A galaxy very similar to our Milky Way home has been found confounding astronomers with its location and age.
About a billion years after the Big Bang, things settled in the universe. It hasn’t changed much since then. But before this period, when the universe was still young, things were much more turbulent. At least that’s what we thought.
Galaxies are a case in point. About 50–80% of galaxies within 7 billion light-years or so of Earth are fairly ordered structures like our Milky Way. This order is most easily seen in the fact that they have a rotating disc shape.
When the universe was young, such order shouldn’t exist in galaxies.
Yet that’s exactly what new observations detailed in a paper published in the Monthly Notices of the Royal Astronomical Society show.
The galaxy in question is dubbed REBELS-25. It is at a red shift of z=7.31, which means that it is from a time when the universe was only 700 million years old. The earliest galaxies ever seen are only a few hundred million years older.
REBELS by name rebel by nature. This odd galaxy has stumped astronomers because it shows evidence of an ordered structure and rotation.
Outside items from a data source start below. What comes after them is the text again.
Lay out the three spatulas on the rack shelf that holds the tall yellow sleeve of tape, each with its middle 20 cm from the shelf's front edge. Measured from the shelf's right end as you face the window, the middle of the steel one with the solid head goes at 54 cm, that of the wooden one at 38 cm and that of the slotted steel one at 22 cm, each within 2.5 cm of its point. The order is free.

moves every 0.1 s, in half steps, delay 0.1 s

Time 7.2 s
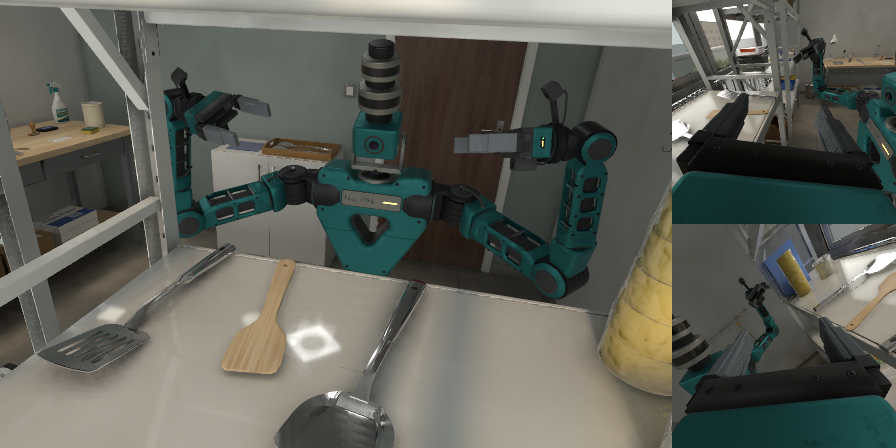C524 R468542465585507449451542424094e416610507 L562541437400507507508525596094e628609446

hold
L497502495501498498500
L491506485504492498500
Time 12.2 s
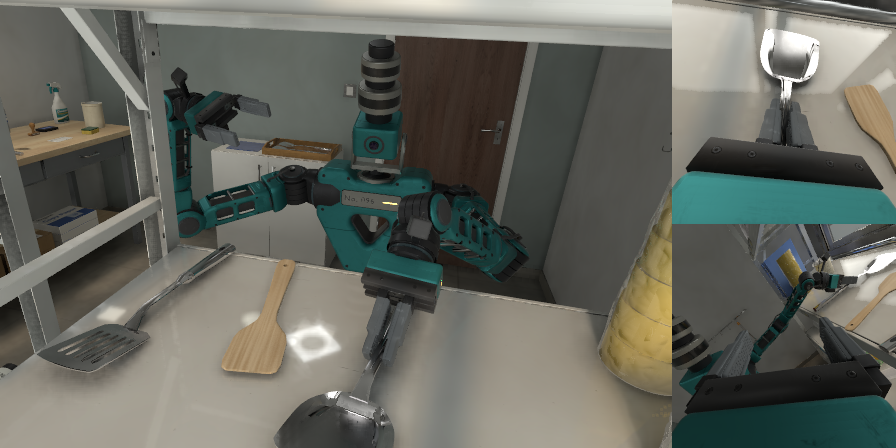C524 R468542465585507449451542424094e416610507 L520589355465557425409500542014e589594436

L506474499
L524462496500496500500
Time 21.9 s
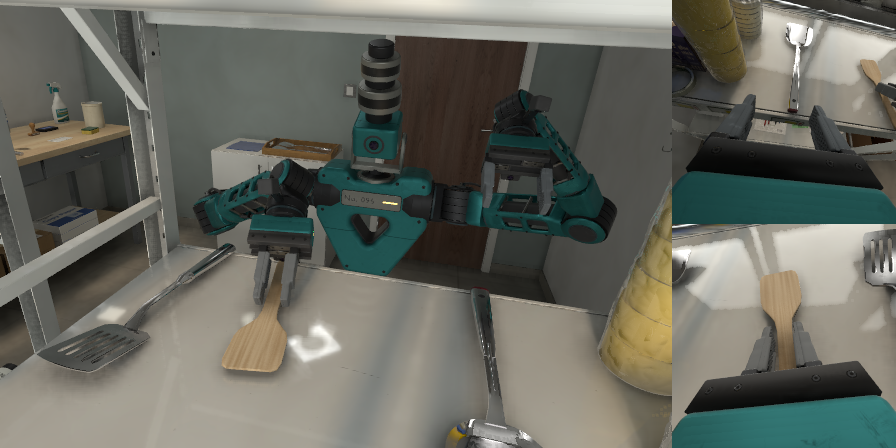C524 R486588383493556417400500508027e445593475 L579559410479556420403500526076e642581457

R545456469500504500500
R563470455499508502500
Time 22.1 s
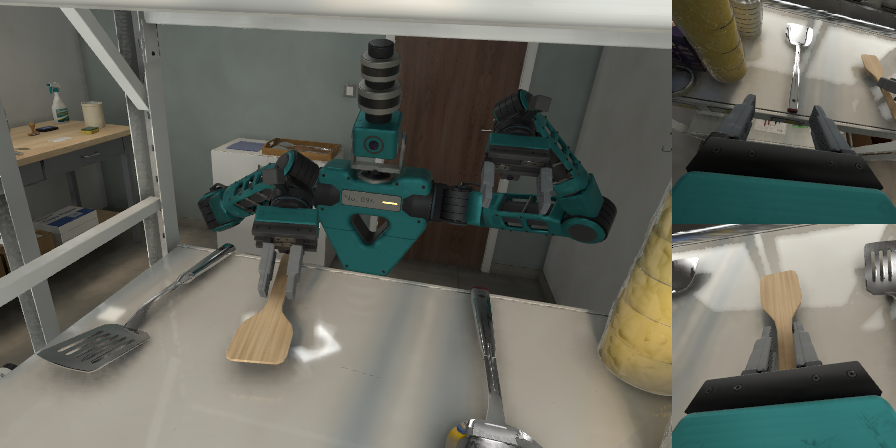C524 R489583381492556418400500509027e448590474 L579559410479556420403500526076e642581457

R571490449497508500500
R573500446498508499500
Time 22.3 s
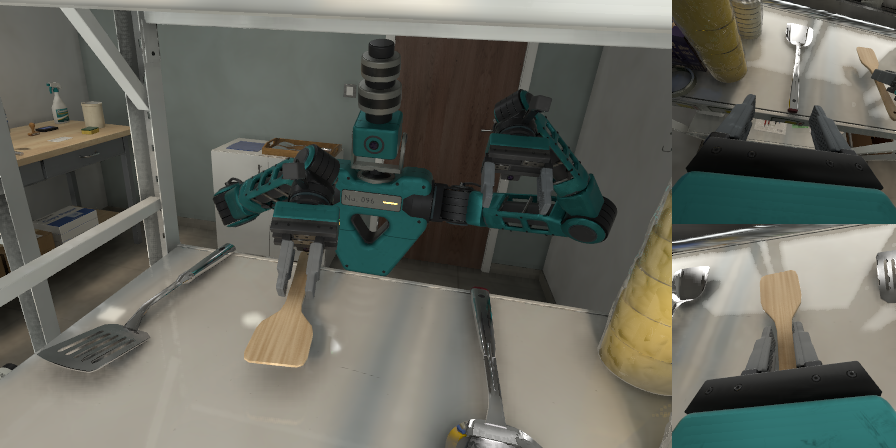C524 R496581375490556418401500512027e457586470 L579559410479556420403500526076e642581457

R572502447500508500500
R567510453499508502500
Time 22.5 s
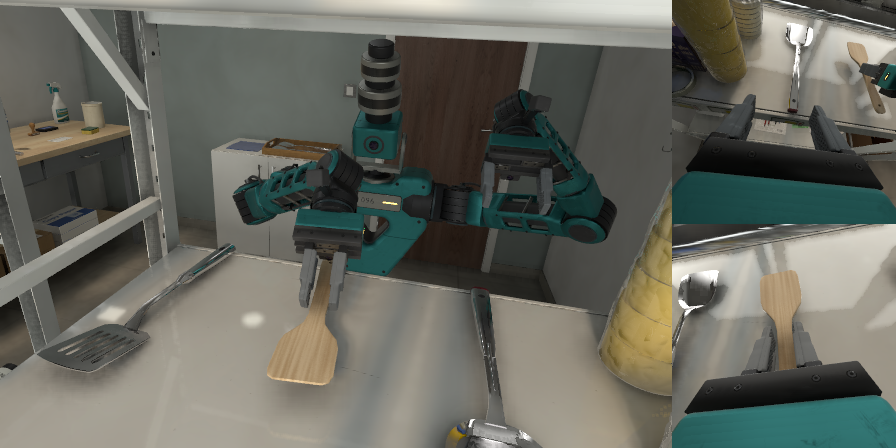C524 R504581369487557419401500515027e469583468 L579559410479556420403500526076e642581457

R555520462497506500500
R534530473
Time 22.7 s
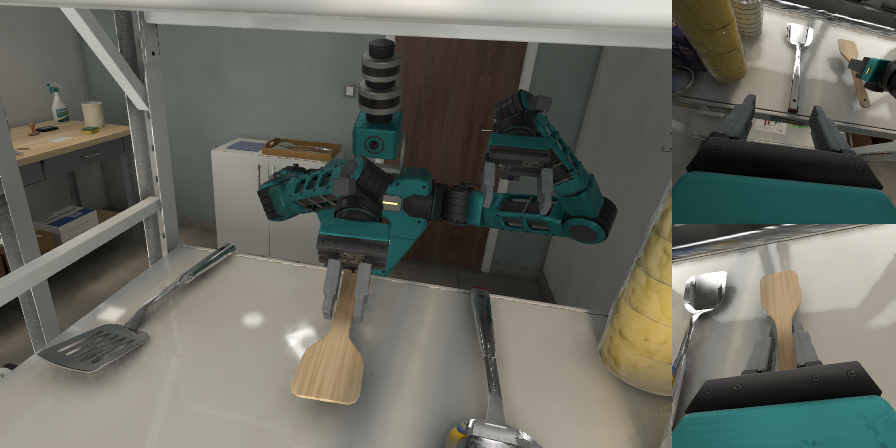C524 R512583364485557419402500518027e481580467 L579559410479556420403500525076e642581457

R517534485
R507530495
It may even have a central elongated bar and spiral arms, though further observation is needed to confirm these structures.
This is in contrast to the small, messy, lumpy and chaotic norm for galaxies of a similar age.
“According to our understanding of galaxy formation, we expect most early galaxies to be small and messy looking,” says co-author Jacqueline Hodge, an astronomer at Leiden University in the Netherlands.
Current theories suggest that structures like the rotating disc and spiral arms of galaxies like the Milky Way should take billions of years to form.
“Seeing a galaxy with such similarities to our own Milky Way, that is strongly rotation-dominated, challenges our understanding of how quickly galaxies in the early Universe evolve into the orderly galaxies of today’s cosmos,” says first author Lucie Rowland, a doctoral student at Leiden University.
The galaxy was detected and probed by the Atacama Large Millimeter/submillimeter Array (ALMA), in which the European Southern Observatory (ESO) is a partner.
“ALMA is the only telescope in existence with the sensitivity and resolution to achieve this,” adds co-author Renske Smit, a researcher at Liverpool John Moores University in the UK.